What could make better entertainment than a reality television show about one of the mainland’s most venerated national sports? Diving.
The programme showcases celebrities from across the region and has all the lights and stage glamour of a high-production variety show on HD primetime state television - obviously.
Despite a star-studded roster of contestants including Hong Kong canto-pop singer Charlene Choi Cheuk-yin, South Korean K-pop star Chae Yeon and mainland singer Abao, as well as national diving champion-turned-actor Tian Liang as a “consultant”, the show hasn't impressed.
Right off the bat, celebrities criticised the show as a form of exploitation and for putting contestants in danger - especially after the pilot episode featured 64-year-old actor Niu Qun performing a daring three-story dive, feet-first. Injuries were common. Choi reportedly injured her back during training, and Chae allegedly perforated an ear drum.
“Artists and singers are not athletes. How is it possible that they can just receive a few lessons and compete in a sport that requires so much professional training? Diving from 10 metres high is way too dangerous!” said Hong Kong singer Denise Ho Wan-si on Sina Weibo.
“How do the artists’ agents agree to this stunt show, I really do not know,” wrote another weibo user.
Then there was the overall quality of the show. A scathing commentary in the Beijing News called the show an “extravagant waste of money” which failed to contribute anything new or innovative to the mainland’s long list of cookie-cutter variety shows rehashed from the West, Taiwan and Hong Kong.
Like the popular Voice of China – essentially modelled off American Idol/X Factor-esque singing shows as well as Taiwan’s hit One Million Star – Celebrity Splash is based on Dutch forerunner Sterren Springen, and its US/British versions Splash!
The Beijing News editorial criticised the show for its lacklustre entertainment value, while the actual focus of the show – the diving – comprised only a few minutes of the entire episode.
Buying the rights to a franchise that Britain’s The Telegraph dubbed “utterly dreadful television” and The Guardian “utterly awful” was probably not the best sign. But ZJSTV probably picked up the show for other reasons. Diving has deeper meaning in China.

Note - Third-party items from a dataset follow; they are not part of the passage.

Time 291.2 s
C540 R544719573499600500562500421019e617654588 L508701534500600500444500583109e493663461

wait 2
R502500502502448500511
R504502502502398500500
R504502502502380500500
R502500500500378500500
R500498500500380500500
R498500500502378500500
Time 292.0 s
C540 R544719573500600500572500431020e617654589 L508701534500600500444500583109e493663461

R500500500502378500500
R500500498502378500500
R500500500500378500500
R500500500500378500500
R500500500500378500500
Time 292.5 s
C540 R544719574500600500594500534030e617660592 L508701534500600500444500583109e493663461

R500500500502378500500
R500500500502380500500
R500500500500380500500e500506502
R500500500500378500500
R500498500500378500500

Like basketball is to the US and soccer is to Brazil, diving has long been an Olympic forte for China. In the last three Olympic games, the country has won 30 diving medals, 18 of which were gold. China has become the top performing country at the sport.
China Celebrity Splash is unlikely to be a boon for the sport or the country’s shortfall in global cultural capital.

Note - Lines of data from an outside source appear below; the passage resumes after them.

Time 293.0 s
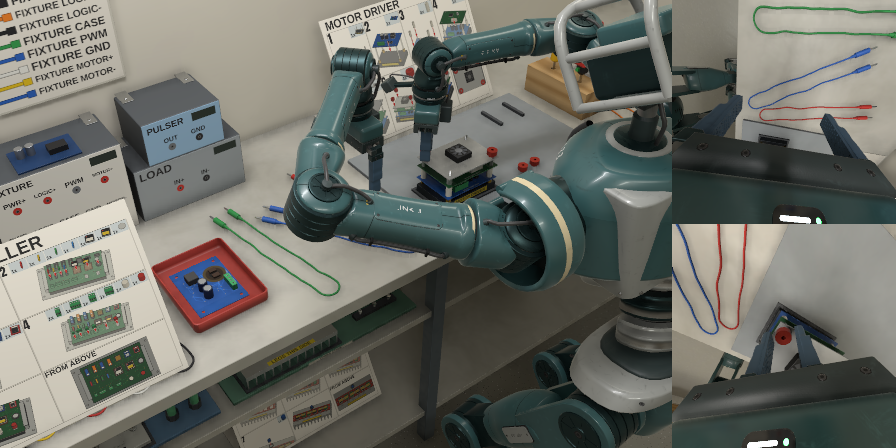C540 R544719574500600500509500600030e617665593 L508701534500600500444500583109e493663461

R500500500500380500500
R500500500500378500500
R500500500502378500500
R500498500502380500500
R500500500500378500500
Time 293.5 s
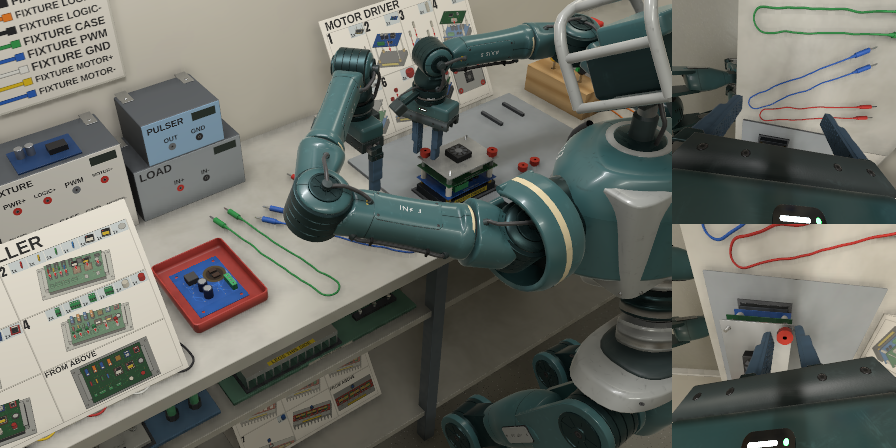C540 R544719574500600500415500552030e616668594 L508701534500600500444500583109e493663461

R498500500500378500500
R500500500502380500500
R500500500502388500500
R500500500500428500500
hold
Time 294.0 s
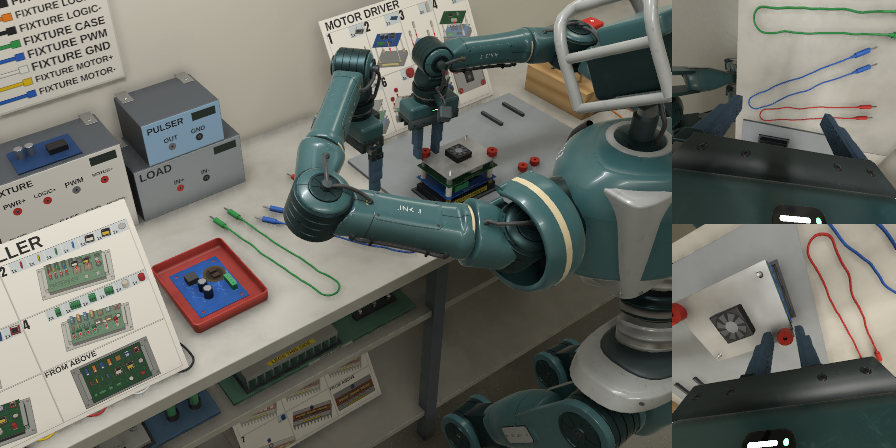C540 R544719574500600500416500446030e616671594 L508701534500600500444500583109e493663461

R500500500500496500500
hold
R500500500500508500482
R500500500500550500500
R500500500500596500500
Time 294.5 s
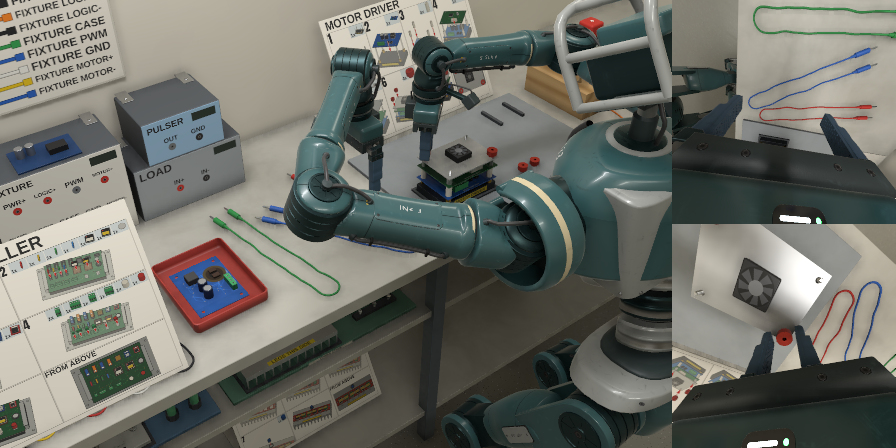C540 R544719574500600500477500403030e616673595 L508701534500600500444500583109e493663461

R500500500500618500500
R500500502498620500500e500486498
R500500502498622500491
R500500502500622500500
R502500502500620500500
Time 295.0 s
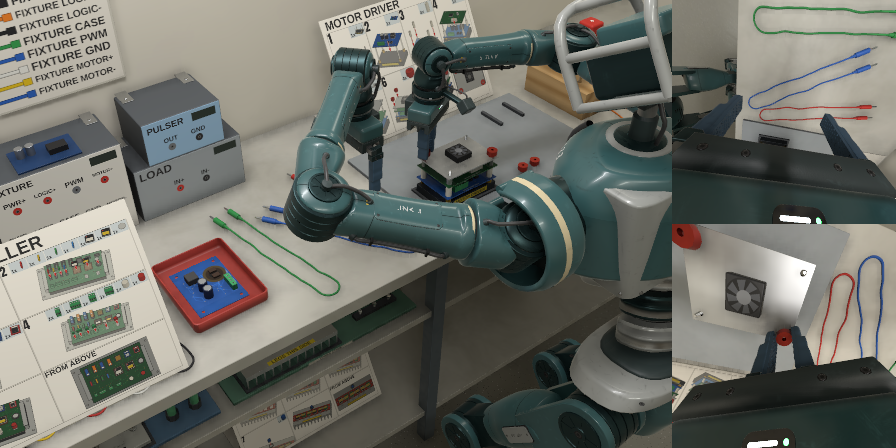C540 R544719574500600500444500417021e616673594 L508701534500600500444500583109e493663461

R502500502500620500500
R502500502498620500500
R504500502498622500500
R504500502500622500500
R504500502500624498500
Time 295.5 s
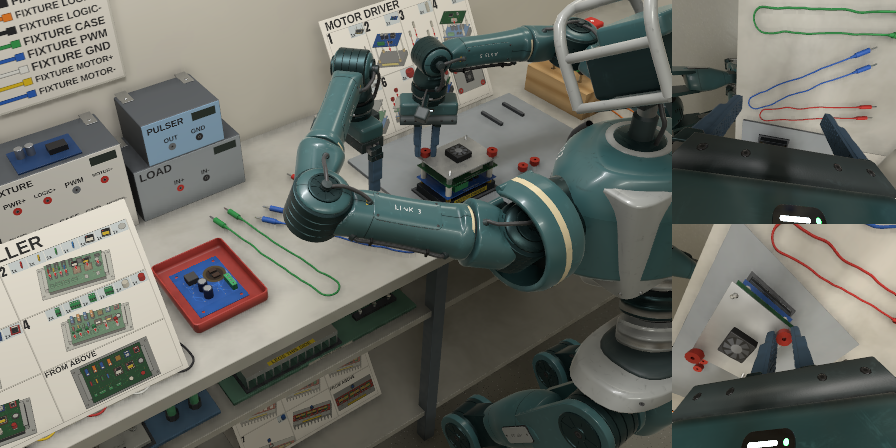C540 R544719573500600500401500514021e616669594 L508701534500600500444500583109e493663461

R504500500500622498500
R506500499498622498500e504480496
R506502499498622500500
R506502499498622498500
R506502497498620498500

Perhaps the only good coming from the show would be its pledge, in co-operation with China Women’s Development Foundation, to solve water pollution problems in western regions of the country.

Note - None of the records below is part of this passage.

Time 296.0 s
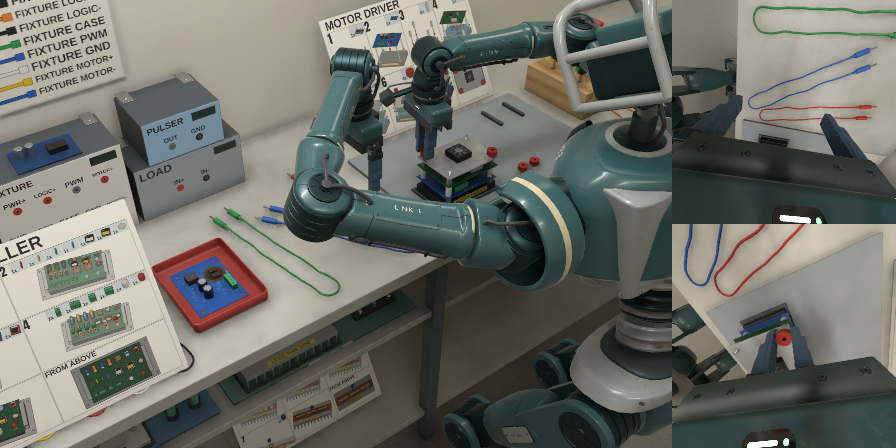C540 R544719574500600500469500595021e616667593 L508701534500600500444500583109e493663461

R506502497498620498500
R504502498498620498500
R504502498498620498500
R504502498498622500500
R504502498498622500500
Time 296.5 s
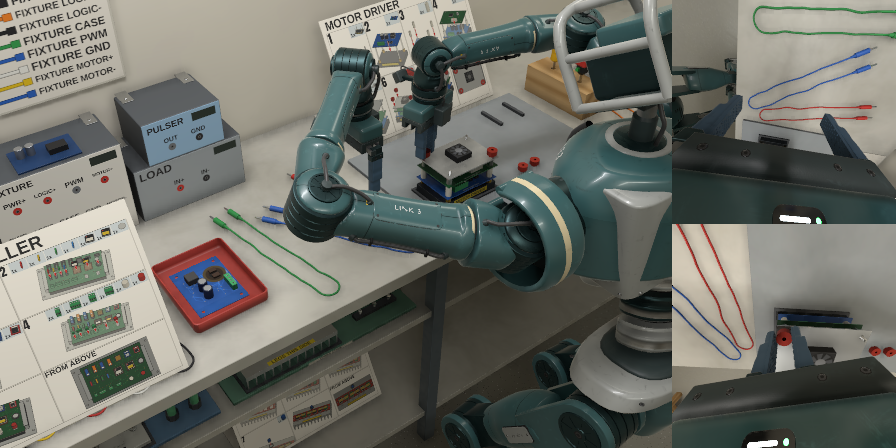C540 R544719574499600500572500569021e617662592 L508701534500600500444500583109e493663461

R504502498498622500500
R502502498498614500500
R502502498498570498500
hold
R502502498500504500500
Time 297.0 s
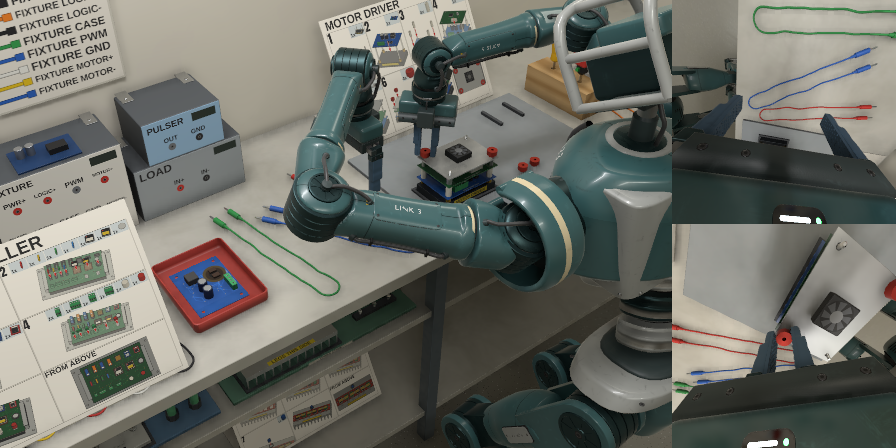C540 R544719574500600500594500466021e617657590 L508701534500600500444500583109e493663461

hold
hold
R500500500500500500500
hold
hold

Every point a contestant recieves from a judge, 1,000 yuan (HK$1,200) will be donated to the cause, according to ZJSTV. On each day of a given contest, one weibo post or repost about the show by viewers would translate to a 1-yuan donation to rural primary schools "to solve their water safety problems", the network said.
But given the show's negative reviews and the current sorry state of China’s environmental problems, I wouldn't hold my breath that there will be any impact.